ロレインの言葉にフレデリックは手ずからミルクを足した。

「確かに。美味いね。これは焼き菓子が進むな」
「まあ、フレデリック様はお菓子を召し上がれますの?」
「うん。甘い菓子は好きなんだ」

その言葉に、ロレインは笑みを引っ込め頬を染めた。思わず胸が弾むのを漸く堪えているような、そんな表情をした。

春風がぶわりと吹き抜けて、イーディスは一瞬目を瞑ってしまった。再び目を開けた時に、フレデリックと目が合った。瞬間、その後ろにいるジェフリーを見れば、彼はじっとフレデリックを見下ろしていた。

それにイーディスはほっとする。視線が合ったのは偶然であるのに、そんな姿をジェフリーに見られたくはなかった。誰にも気付かれていないのに、まるで悪さを見咎められてしまった様な居心地の悪さを覚えた。
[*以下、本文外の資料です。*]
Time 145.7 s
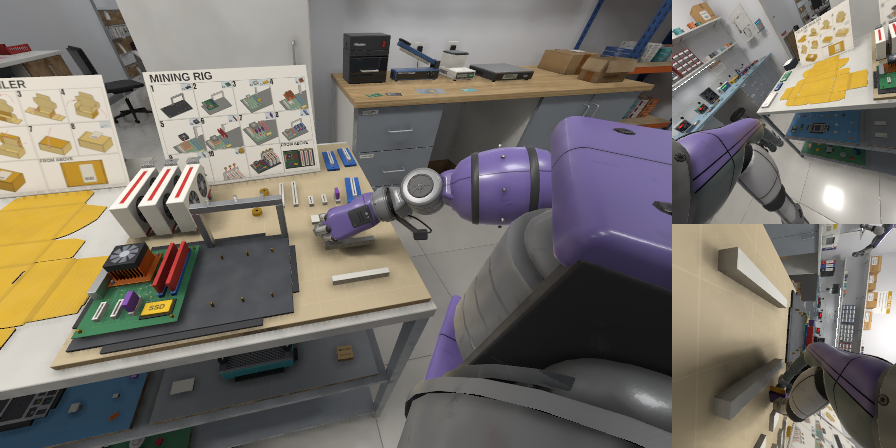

ロレインには二人の姉王女がいる。第一王女が将来、王配を得て女王となる。下の姉姫はイーディスと同じ齢らしく、ロレインはまるでイーディスを姉の様に慕ってくれる。

「まあ。イーディスのお母様は留学生だったのね」
「ええ。ロレイン様のお国と我が国の親睦を深める為に、当時貴族学園で交換留学がありまして、その際に母はこちらへ参りました」
「それで、お父様と恋に落ちたの?」

親の恋愛事情を話すのは恥ずかしいものである。だが、ロレインがやたらと反応を示して、それでそれでと聞いてくる。

「はい。父が案内役をしたのだとか」
「素敵」

手の平を胸の前で合わせて、ロレインはイーディスの話しにはしゃいで見せた。
そうして、イーディスに打ち明けた。

「イーディス。私、フレデリック様が初恋なの」

ロレインは、周りの使用人達の耳に入らぬ様に、イーディスに耳打ちをした。

「子供の頃、一度だけお会いしたの。国境の辺境伯家の催しに、フレデリック様がお見えになって。他国の王族とお会いするのは初めてだったの。それで、あの金のおぐしとサファイアの瞳に私ったら見惚れてしまったのよ」

少女の頃に抱いた淡い記憶を、ロレインは昨日のことのように思い出すのだと言った。

「フレデリック様のお妃になりたいと、その日からずっと願っていたの。良い子にしていれば願いは叶うとお姉様が仰ったから、私、今までずっとそれを守って来たのよ」

ヒソヒソと耳打ちするロレインの吐息がイーディスの耳朶にふわりと当たる。

「夢が叶ったの。だから、私、幸せになれるのよね?」

何故かロレインは、そうイーディスに尋ねた。
イーディスは思わずロレインを見つめ返した。
ロレインの瞳が揺れている。どうしてそんな不安な顔をするのだろう。
今にも泣き出してしまうのではないかと思う、そんな心許ない表情をロレインは浮かべていた。